Speaking of pro and contra I'd also add that migration might also have a desirable side-effect of backup verification.

However, I understand that the process might require twice as much of storage space under certain conditions.

[RafaelKr]

was 2.0 put on hold?

The commit history tells it is actively worked on: https://github.com/borgbackup/borg/commits/master/

[ThomasWaldmann]

@j1warren As my work on borg2 will likely take quite a bit longer, I temporarily switched focus to borg 1.x and made a "refresh" there in form of borg 1.4 (currently beta 1), see #7975 for more details. Will continue to work on borg2 soon.

[ThomasWaldmann]

8332 has some more radical changes needing review.

@elho maybe have a look, close to your 3rd item in https://github.com/borgbackup/borg/issues/6602#issuecomment-1100639125 .

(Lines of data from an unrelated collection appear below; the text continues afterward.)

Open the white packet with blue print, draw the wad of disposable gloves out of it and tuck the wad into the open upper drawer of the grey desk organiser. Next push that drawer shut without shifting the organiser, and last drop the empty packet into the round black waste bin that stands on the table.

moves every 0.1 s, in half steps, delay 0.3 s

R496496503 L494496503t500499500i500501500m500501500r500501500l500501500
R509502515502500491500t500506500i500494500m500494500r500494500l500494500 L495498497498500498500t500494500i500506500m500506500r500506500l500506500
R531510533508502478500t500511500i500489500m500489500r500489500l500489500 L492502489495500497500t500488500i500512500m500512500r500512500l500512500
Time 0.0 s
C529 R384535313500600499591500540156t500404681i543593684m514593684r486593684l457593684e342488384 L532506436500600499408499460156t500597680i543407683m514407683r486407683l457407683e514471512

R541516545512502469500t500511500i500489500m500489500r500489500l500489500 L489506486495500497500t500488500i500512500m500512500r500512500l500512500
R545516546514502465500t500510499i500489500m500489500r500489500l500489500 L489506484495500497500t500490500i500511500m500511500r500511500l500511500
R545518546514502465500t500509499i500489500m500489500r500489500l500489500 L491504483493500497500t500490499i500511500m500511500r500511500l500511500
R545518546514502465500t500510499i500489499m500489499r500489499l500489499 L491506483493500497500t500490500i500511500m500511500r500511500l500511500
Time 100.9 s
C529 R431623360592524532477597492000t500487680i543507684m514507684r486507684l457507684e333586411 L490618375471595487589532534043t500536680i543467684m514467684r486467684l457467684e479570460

The borg 2.0 code will still need to deal with reading borg 1.x archives for borg transfer to migrate them into borg 2 repo, thus we have to be a bit careful not to tear down some stuff we still need.

[struthio]

The borg 2.0 code will still need to deal with reading borg 1.x archives for borg transfer to migrate them into borg 2 repo, thus we have to be a bit careful not to tear down some stuff we still need.

Can it be released in two steps. Step 1. Borg2 with new archive format etc is ready, but only for new repositories. Step 2. Compatibility with borg1 archives

[ThomasWaldmann]

@struthio well, the compatiblity code is just the old code, so it is already present. And unit tests say, that borg transfer works in my #8332 PR, so no need for 2 steps.

[ThomasWaldmann]

8332 experiment was successful (AFAIK) and was merged into master, I will update top post here accordingly.

everybody can help beta testing this huge change in 2.0.0b10+.

[ThomasWaldmann]

Via the borgstore rclone backend, borg just got cloud storage support (for 100+ cloud storage providers).